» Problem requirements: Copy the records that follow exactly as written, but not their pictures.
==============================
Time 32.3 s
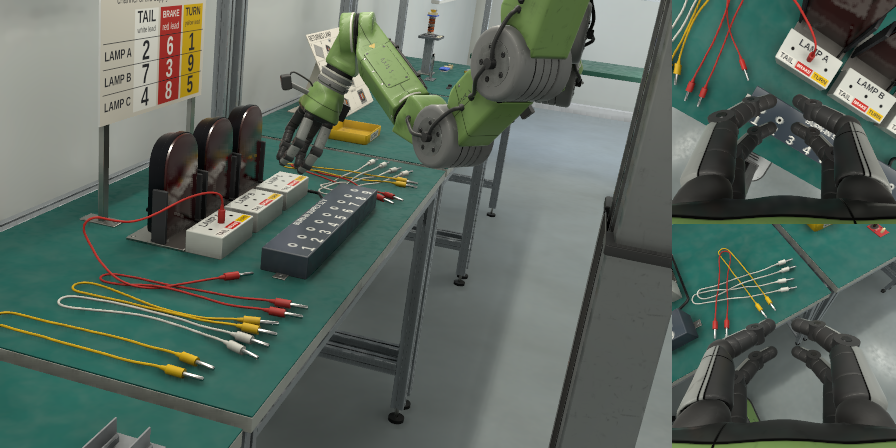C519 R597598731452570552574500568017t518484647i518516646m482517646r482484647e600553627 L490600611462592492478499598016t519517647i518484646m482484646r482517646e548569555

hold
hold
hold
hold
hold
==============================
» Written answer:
Time 32.3 s
C519 R597598731452570552574500568017t518484647i518516646m482517646r482484647e600553627 L490600611462592492478499598016t519517647i518484646m482484646r482517646e548569555

hold
hold
hold
hold
hold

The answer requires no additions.